My life as a type one diabetic hangs in the balance, but I try not to focus on it too much. When I do focus on it I understand, I understand why but I wish I didn't understand why and I wish my life didn't depend on a careful balance of insulin dosages and blood sugar levels; but it does. However what I try to focus more on is the positive; the positive side being that my life could be worse. And that despite lacking in a major hormone that absence threatens all the organs in my body every day- I still focus on the health that I still have and the health that I work very hard every single day to try to keep.

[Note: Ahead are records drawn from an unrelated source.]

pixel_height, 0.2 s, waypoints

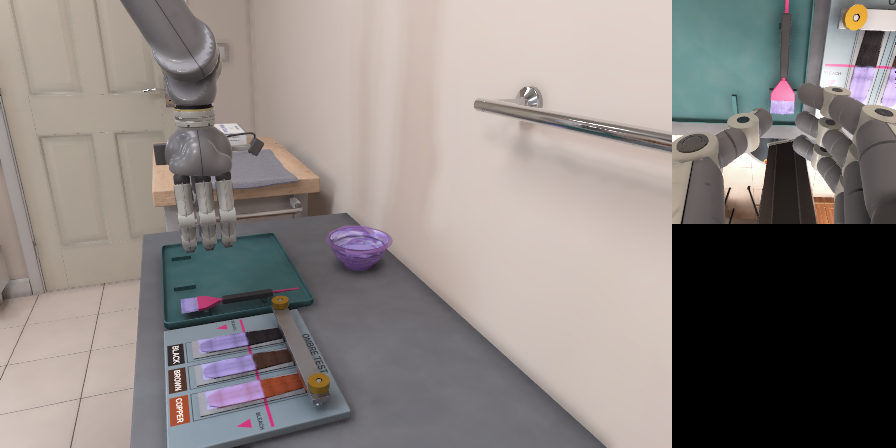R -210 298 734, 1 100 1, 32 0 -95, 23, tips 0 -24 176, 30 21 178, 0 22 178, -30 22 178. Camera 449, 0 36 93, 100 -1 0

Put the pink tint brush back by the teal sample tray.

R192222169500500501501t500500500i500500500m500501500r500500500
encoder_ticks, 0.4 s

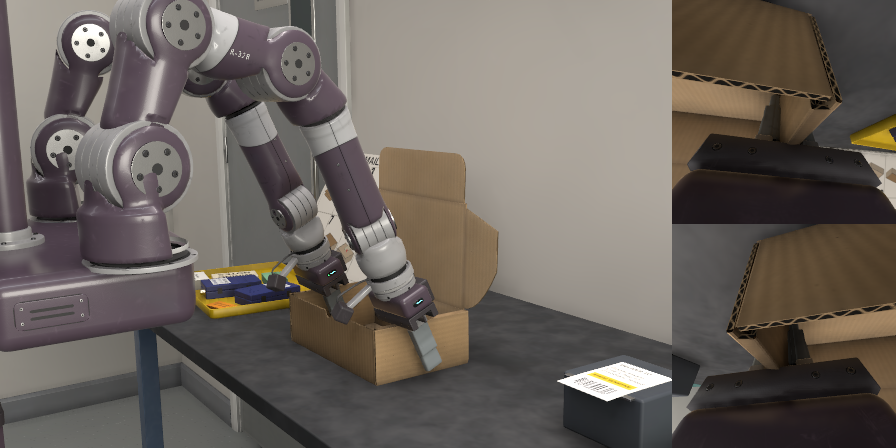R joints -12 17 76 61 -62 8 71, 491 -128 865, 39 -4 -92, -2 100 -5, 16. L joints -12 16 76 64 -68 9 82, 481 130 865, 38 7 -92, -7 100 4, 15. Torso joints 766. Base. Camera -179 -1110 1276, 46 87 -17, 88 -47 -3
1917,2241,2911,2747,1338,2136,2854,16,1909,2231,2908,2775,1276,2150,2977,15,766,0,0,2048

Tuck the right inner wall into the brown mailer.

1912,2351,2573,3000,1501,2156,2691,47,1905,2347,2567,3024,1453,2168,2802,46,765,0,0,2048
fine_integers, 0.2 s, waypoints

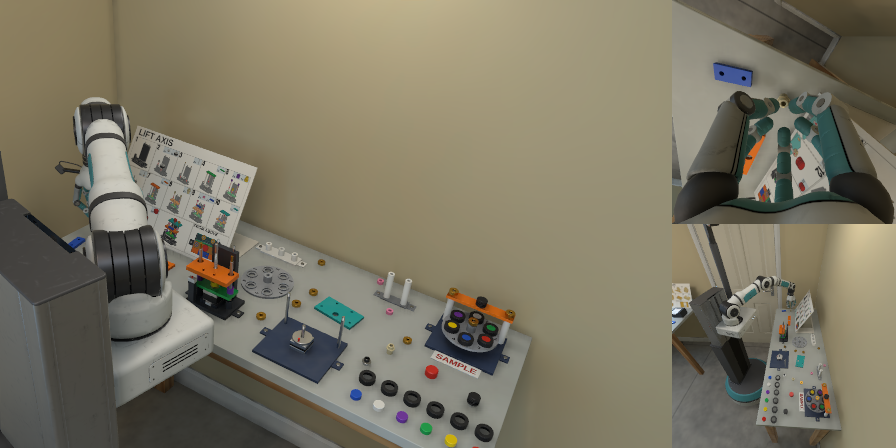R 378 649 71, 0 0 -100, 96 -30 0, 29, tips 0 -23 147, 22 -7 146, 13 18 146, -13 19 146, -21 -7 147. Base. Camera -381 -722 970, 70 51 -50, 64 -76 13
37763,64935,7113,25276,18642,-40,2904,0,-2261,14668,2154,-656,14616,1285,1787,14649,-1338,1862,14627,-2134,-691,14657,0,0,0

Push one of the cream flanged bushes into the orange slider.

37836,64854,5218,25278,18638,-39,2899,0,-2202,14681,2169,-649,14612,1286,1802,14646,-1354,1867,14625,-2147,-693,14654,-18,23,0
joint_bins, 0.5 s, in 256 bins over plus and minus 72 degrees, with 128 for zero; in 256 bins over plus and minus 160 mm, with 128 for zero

I just typed that last sentence and literally just thought, I'm sixteen years old and I have an incurable disease, that has and will continue to teach me life lessons, on top of the ones that I have and continue to learn from my parents and those that I will generally learn as I get older. It's crazy that I'm so young and probably know more about being appreciative of life than most adults, because my life is in my own hands every day and I have to work so hard to make sure I don't drop it, unfortunately that is the reality of type one diabetes but like I always say; my life isn't all about type one diabetes and I work hard for a life that isn't affected by type one diabetes; I work hard and fight type one for a healthy life.